Ce dimanche soir, TF1 mise sur un film à la fois grand public et ultra “star system” : Lucy, diffusé à 21h10. Un choix typique de soirée fédératrice, porté par un duo d’affiches immédiatement identifiables, une mise en scène spectaculaire, et une distribution pensée comme un casting mondial.

Le programme TV du soir : pourquoi Lucy a le profil de la plus forte audience

À 21h10, la concurrence existe… mais elle joue, ce soir, dans des registres plus segmentés : La Petite sur France 2, Meurtres en eaux troubles sur France 3, et Capital sur M6. Face à ces propositions, Lucy coche les cases du divertissement événementiel : un thriller SF court, rythmé, porté par des stars internationales, qui se regarde “en famille” et se commente très bien en direct.

Présentation générale du programme

Sorti en 2014, Lucy est écrit et réalisé par Luc Besson : un pitch simple, une montée en puissance continue, et une héroïne qui prend le contrôle… au sens le plus littéral. Le film part de Taipei, traverse Paris, et file jusqu’à New York City, comme pour accompagner l’idée centrale : le cerveau de Lucy se “déplie”, et le récit élargit son cadre à mesure que ses capacités explosent.

L’intrigue : Lucy, étudiante, se retrouve contrainte de livrer une mallette à un réseau criminel. À partir d’un accident, une drogue expérimentale se diffuse dans son organisme et décuple ses capacités. Le film devient alors une course à la fois physique (échapper à ceux qui la traquent) et mentale (comprendre ce qui lui arrive, et jusqu’où cela peut aller), avec une tonalité typique Besson : action, accélération, imagerie “concept” et goût du grand spectacle.

Casting et distribution : acteurs principaux

Scarlett Johansson, le rôle pivot qui fait basculer le film

Le casting de Lucy repose d’abord sur un pari : faire porter presque tout le film sur une seule actrice, dans un rôle qui change de nature toutes les dix minutes. Scarlett Johansson doit être crédible avant la métamorphose (fragile, perdue, “piégée”), puis pendant (urgence, douleur, sidération), puis après (froideur, contrôle, quasi-absence d’émotions).

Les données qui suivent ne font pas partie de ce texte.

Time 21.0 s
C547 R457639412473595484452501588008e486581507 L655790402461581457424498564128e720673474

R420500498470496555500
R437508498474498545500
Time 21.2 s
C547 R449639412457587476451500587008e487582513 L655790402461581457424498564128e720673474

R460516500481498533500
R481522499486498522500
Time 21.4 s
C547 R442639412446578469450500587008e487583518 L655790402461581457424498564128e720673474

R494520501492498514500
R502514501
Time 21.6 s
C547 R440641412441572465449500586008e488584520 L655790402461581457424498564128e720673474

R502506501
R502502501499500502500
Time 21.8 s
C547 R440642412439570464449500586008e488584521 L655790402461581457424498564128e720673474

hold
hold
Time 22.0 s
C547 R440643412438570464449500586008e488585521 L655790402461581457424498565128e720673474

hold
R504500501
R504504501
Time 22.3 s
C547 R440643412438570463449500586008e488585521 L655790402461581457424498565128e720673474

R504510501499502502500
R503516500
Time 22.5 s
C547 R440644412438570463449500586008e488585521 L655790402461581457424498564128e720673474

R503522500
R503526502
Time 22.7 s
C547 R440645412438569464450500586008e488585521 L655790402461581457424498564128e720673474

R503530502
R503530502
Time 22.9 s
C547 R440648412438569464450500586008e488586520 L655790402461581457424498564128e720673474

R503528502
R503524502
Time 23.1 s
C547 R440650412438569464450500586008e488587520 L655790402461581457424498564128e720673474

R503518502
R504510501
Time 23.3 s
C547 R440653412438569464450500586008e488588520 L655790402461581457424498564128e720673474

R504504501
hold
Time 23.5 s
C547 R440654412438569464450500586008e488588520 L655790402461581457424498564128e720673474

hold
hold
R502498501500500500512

C’est cette amplitude qui rend la performance centrale : la caméra est sur elle, son visage devient le tableau de bord du film.

Ce choix n’est pas seulement “bankable”. Il répond à une exigence de casting formulée autour d’une actrice capable d’être à la fois vulnérable et “surpuissante” de manière convaincante, et dont le jeu puisse rester lisible même quand le scénario bascule vers l’abstraction et le concept.

Morgan Freeman, l’ancrage et la gravité

Face à une héroïne qui se détache progressivement de l’humain, Morgan Freeman apporte exactement l’inverse : un ancrage. Il interprète le professeur Norman, figure d’autorité académique, appelé à “traduire” l’énigme Lucy pour le spectateur. Sur le plan de la distribution, c’est une fonction clé : Freeman stabilise le film, lui donne une colonne vertébrale, et installe une crédibilité immédiate dès qu’il entre en scène.

Son rôle sert aussi de contrepoint émotionnel : à mesure que Lucy se coupe des affects, le professeur devient la voix d’une humanité qui tente de comprendre plutôt que de dominer.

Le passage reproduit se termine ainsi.